Things happen quickly in their world and they don’t waste time. Mama bird waits on a branch by the porch for me to be out of the way and flutters into the nest. I wish her well and welcome the tiny chirps to come. I leave an offering, a little pinch of seed, nearby – she knows I know she’s here and I like to think she knows she’s as safe as my shelter can offer. I do not know if these are the same little friends from last year, the nestlings of years past carrying on tradition, or even some distant relations to those from Johnny’s workshop. Taking the perspective that we are all related, they are all related too – so somehow, perhaps. For all I know one could even be Johnny. I chuckle at that too, but all I really truly know is there’s a lot more going on than meets the eye and I know I don’t know. I believe, I ponder, I connect the dots until it makes some kind of sense to me… but I’m one grain on a vast shoreline facing an infinite ocean and I just don’t know. 

I know the wood and the wire I am given to work, I know sounds and vibration.
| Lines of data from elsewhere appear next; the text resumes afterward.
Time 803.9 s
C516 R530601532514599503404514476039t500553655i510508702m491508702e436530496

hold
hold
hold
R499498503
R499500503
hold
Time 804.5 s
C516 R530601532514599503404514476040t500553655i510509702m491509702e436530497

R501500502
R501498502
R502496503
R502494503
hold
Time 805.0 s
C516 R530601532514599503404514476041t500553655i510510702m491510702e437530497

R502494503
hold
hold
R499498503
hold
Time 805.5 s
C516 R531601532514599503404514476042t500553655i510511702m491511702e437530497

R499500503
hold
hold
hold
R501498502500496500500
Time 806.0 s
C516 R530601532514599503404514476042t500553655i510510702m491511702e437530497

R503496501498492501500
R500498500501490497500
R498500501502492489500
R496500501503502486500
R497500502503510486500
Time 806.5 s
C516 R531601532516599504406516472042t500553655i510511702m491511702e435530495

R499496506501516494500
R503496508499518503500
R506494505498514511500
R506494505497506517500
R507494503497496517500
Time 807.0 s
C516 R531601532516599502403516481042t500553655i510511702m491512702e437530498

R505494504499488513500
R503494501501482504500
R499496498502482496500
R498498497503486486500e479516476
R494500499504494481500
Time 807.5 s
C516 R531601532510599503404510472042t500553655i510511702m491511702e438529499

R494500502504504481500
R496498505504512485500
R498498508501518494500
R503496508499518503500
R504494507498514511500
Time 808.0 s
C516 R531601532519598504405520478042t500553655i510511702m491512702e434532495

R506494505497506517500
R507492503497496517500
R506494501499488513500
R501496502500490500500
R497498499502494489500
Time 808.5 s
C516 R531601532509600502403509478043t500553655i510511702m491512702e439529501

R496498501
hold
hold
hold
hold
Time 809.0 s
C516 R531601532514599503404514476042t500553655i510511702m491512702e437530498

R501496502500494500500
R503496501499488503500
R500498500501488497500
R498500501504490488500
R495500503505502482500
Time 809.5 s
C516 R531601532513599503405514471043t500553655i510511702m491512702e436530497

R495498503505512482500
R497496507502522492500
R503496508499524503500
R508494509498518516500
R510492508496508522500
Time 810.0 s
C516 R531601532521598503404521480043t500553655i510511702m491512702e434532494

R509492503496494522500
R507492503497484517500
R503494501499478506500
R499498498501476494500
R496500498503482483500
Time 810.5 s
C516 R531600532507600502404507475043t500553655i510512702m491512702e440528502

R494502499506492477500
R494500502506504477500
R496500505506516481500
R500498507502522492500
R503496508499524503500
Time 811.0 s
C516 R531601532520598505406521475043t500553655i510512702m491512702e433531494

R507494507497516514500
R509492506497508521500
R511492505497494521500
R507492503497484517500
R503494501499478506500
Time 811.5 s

I know these little workshops. I know the next tasks to do and the tools to do them. I know the basics of my being. The birds know theirs, and I’m honored to live in their world out here. The least I can do is let them use the shop once in a while. 

Listening to: Don Cherry interview; Codona live in Hamburg 1978 (man this stuff is great, look it up on YouTube); some Mesa Music Consort; Joe Henderson So Near, So Far (Musings For Miles) (with Scofield, Al Foster on drums and bassist Dave Holland – fantastic, just go buy it); Grateful Dead Movie soundtrack CD one; Chrome Eyes Viper Dust (to be released soon).